映画を観てから加藤和彦の作品を聴き直している。『それから先のことは』がやはりいいなと思ったことがひとつ,それと『あの頃,マリー・ローランサン』から加藤和彦の歌い方が変わったことにも気づいた。

『あの頃,マリー・ローランサン』がリリースされたとき,メディアの取材をよく目にしたし,坂本龍一のサウンドストリートにもゲスト出演したはずだ。シュリンクされたジャケットを開くと,当時,増えていたレンタルレコード店についてリスナーへのメッセージのようなカードが入っていたことを覚えている。

で,歌い方の変化について,もともと加藤和彦は低音で勝負するような歌い方はしなくて,泉谷しげるが“ふわふわおじさん”と称したように高音のあまり安定しないボーカルスタイルが売りというか,魅力だった。

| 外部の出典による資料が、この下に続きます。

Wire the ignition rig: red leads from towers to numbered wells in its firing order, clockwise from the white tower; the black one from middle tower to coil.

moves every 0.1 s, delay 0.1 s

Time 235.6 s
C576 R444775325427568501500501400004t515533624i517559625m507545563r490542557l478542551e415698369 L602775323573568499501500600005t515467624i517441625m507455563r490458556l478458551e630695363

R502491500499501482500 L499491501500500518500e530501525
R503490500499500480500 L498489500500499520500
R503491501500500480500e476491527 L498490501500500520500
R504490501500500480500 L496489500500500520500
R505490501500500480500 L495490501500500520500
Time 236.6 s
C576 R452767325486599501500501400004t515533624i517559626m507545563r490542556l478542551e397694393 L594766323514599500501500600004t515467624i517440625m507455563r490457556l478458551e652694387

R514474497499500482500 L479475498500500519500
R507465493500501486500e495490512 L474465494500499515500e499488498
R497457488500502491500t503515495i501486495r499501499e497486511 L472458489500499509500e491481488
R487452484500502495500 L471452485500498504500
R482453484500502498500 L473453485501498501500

低音で歌った曲はミカ・バンドの「サイクリング・ブギ」くらいしか思いつかない。

『それから先のことは』と『ガーディニア』の,あるかどうか調べていないけれど低音で歌う箇所は印象に残っていない。ヨーロッパ三部作であっても,たとえば「トロカデロ」なんて,『あの頃,マリー・ローランサン』以降の加藤和彦であればキーを下げて歌うかもしれないけれど,高いキーで安定しない感じがとてもよかったのだ。

『あの頃,マリー・ローランサン』以降はそこに,ひっかかるような低音が加わることになる。でも,ひっかかるような低音は必要ないのではないかと思った。みずから失敗作と呼ぶ『マルタの鷹』は低音のひっかかりが顕著で,こんなふうに歌わなくても,不安定な高音だけで歌ったほうがどれほどかっこいいだろうかと。